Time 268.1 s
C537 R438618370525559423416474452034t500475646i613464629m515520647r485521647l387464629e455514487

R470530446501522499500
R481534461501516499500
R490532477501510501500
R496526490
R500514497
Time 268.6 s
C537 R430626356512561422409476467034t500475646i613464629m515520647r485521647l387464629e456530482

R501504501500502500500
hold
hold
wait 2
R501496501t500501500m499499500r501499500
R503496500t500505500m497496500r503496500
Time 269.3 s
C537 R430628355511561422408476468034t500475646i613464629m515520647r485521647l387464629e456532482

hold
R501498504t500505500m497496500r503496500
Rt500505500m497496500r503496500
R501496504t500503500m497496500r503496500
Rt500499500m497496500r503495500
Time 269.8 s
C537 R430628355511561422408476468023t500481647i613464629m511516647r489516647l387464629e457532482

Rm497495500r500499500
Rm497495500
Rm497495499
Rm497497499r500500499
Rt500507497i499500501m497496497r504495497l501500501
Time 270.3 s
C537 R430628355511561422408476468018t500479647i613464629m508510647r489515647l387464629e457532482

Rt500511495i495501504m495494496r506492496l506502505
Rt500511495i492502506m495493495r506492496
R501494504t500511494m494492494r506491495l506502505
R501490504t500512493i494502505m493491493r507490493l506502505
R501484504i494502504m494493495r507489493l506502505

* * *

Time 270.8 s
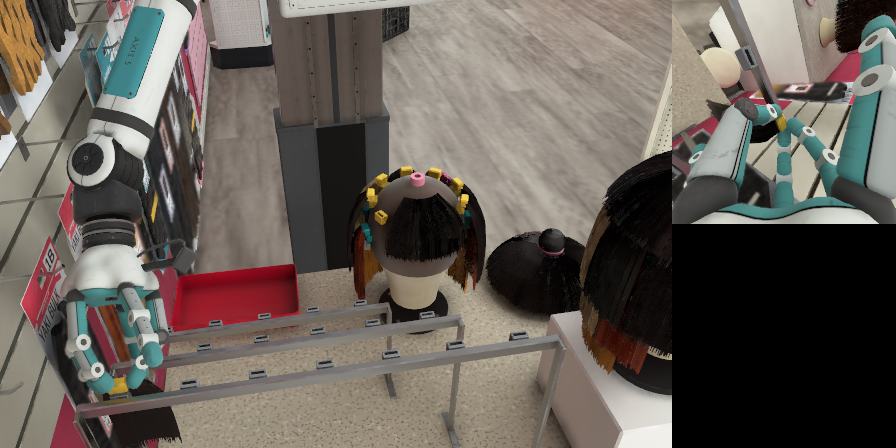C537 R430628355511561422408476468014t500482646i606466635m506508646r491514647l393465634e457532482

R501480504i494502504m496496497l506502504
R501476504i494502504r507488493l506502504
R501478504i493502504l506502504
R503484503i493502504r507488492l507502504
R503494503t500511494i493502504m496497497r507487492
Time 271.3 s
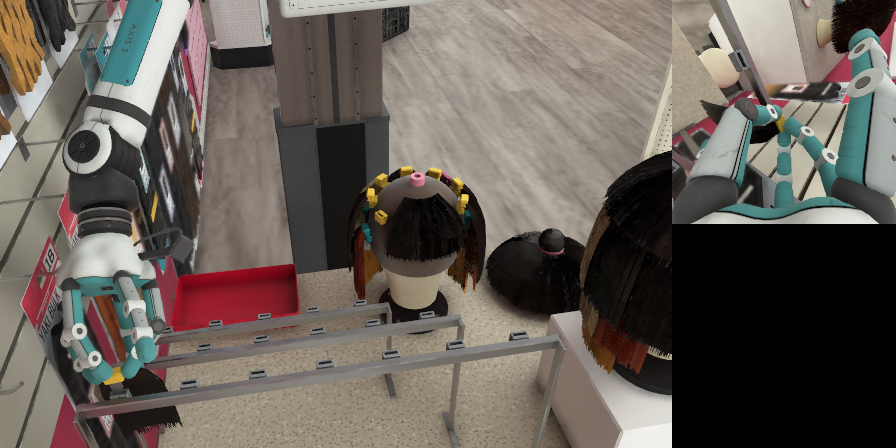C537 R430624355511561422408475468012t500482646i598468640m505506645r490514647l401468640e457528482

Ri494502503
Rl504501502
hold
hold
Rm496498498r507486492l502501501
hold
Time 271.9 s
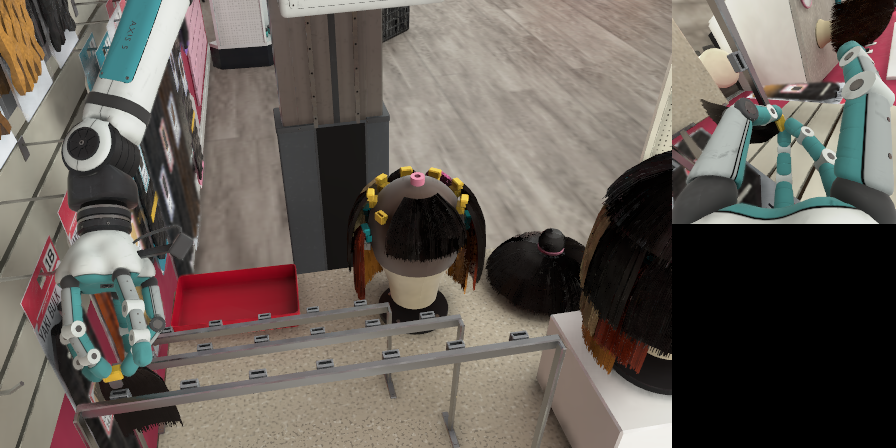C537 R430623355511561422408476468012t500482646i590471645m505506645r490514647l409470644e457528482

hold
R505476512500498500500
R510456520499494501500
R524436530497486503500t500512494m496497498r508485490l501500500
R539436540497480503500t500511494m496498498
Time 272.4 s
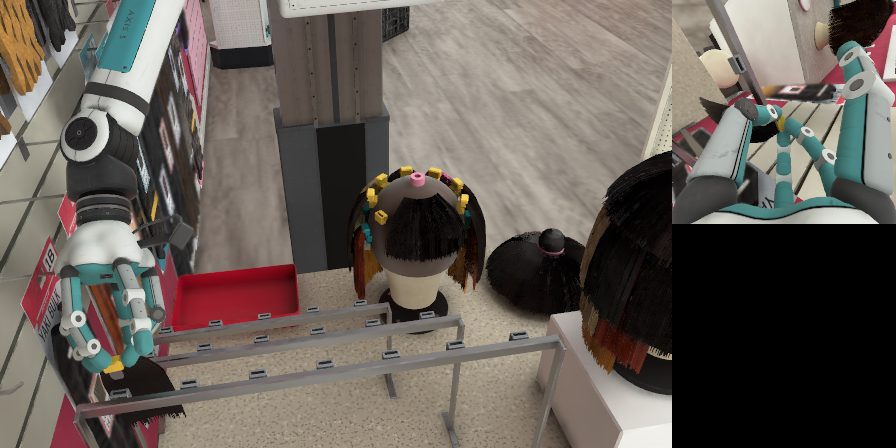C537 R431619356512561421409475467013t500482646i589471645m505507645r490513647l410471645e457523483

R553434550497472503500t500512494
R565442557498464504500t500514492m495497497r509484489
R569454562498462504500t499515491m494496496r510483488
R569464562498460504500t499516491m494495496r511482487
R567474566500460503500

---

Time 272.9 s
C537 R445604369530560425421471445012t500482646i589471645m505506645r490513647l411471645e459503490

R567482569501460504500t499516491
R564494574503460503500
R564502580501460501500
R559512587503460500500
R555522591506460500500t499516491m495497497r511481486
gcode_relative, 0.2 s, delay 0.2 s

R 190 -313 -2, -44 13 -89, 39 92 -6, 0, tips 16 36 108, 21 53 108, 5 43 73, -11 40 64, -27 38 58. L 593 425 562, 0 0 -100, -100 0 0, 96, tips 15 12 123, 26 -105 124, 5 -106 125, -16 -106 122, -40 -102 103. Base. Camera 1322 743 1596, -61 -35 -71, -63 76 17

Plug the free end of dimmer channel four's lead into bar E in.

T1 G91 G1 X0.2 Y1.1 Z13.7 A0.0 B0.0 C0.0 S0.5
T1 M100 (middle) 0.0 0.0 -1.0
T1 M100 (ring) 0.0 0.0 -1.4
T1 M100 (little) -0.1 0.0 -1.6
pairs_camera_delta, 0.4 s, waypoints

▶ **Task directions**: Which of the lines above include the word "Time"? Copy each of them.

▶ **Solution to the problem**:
Time 268.1 s
Time 268.6 s
Time 269.3 s
Time 269.8 s
Time 270.3 s
Time 270.8 s
Time 271.3 s
Time 271.9 s
Time 272.4 s
Time 272.9 s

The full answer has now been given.